Questi ragazzi hanno bisogno di persone qualificate, che li ascoltino, che indichino loro una via d’uscita; bisognerebbe garantire loro l’appoggio di uno sportello d’ascolto gestito da psicologhe qualificate.

Questi ragazzi hanno bisogno di riconoscere nella scuola il veicolo del loro riscatto sociale e culturale e, invece, qualcuno, a volte, preferisce attirare attenzione dell’opinione pubblica chiamando i loro insegnanti “fannulloni” e definendo le loro capacità di insegnamento al di sotto della media, perchè si prende come parametro esclusivo di valutazione il rendimento.

Domando, per esempio, agli ideatori della prova nazionale Invalsi perchè non hanno previsto una prova specifica di italiano per alunni stranieri di prima generazione? Ho conosciuto studenti stranieri che in un anno hanno imparato ad esprimersi correttamente in italiano, a studiare in una lingua che non gli appartiene e che sono stati penalizzati dall’Invalsi cioè durante una verifica conclusiva di un percorso di studi della durata di otto anni che si è pensato fossero stati tutti passati nelle aule italiane. Ancora una volta lo stolto che guarda il dito: quale obiettivo vuole raggiungere l’Invalsi? Verificare il livello di apprendimento raggiunto nel primo ciclo di studi dagli studenti italiani. Ma gli studenti italiani che sono tanti  e diversi: figli di papà, nauseati e viziati, perennemente “contro” perchè non hanno nulla da conquistare, figli della piccola borghesia che si sta impoverendo, figli della prima generazione che non è riuscita a migliorare la propria situazione rispetto a quella dei genitori, figli di operai che difendono il lavoro che stanno perdendo, figli di immigrati che a casa imparano e scrivono l’arabo, lo spagnolo, il russo, l’albanese, il cinese e solo a scuola e per strada l’italiano, figli di povera gente che non ha un libro in casa e che lo considera un lusso, figli di nessuno che a scuola hanno imparato a far parte di una microsocietà nel rispetto delle regole, che non sanno il congiuntivo, ma il cui percorso umano può anche non essere inficiato da una valutazione sterile, dato che siamo comunque nella scuola dell’obbligo.
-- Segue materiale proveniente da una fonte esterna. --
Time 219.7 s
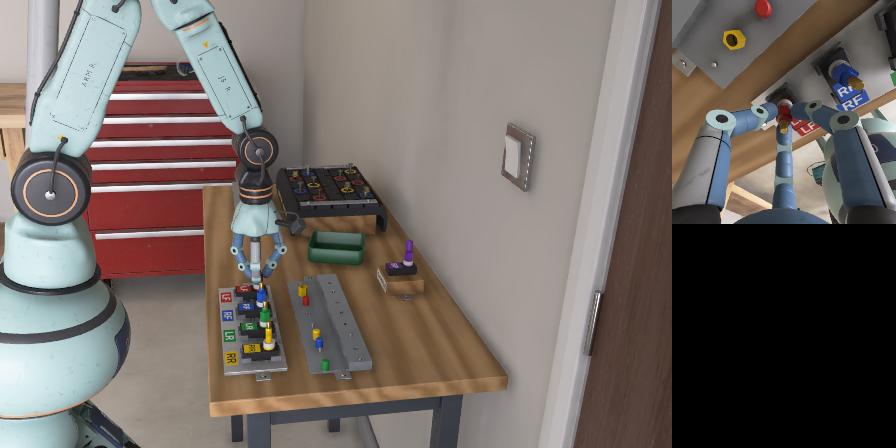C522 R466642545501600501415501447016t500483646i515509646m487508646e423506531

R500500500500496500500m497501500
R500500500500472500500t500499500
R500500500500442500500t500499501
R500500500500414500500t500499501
Eppure “è compito della Repubblica rimuovere gli ostacoli di ordine economico e sociale che, limitando di fatto la libertà e l’uguaglianza dei cittadini, impediscono il pieno sviluppo della persona umana”. Io lo insegno ai miei studenti e, quando mi impegno per loro, mi sento parte di quella Repubblica che i nostri padri costituenti hanno voluto, molto più di quanto mi senta rappresentata e compresa da questo governo che non ha il minimo interesse nella formazione intesa come “sviluppo della persona umana”. Le competenze, i contenuti…, ma il contenuto è nullo senza un saldo contenitore.
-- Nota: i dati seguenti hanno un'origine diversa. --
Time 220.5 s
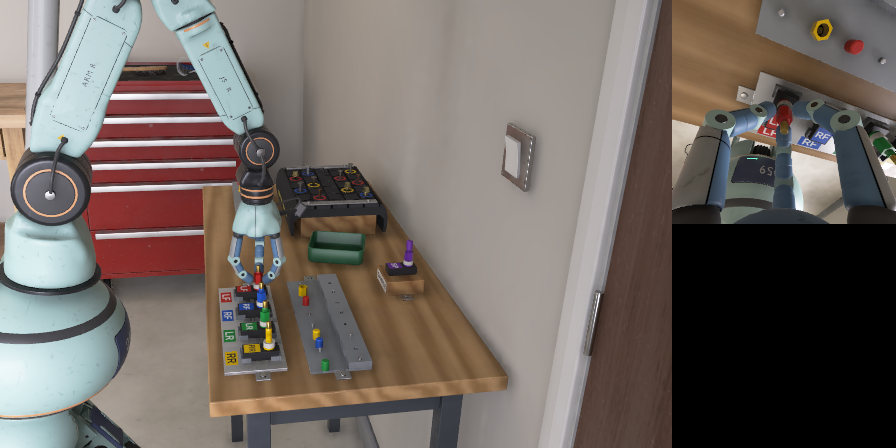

La risposta di questo governo alle nostre difficoltà è forse tutta contenuta in uno dei cinquemila quiz che pochi giorni fa sono stati somministrati agli aspiranti Dirigenti Scolastici di tutta Italia: domanda: “Qual’è l’obiettivo del Ministero?” Risposta corretta:”Privatizzare la scuola”. Sembra una barzelletta, ma è la tragica realtà che non farà ridere nessun insegnante che ogni giorno è impegnato, nonostante tutto, a ripulire il cielo dalle nuvole degli interessi dei potenti a discapito dei meno fortunati.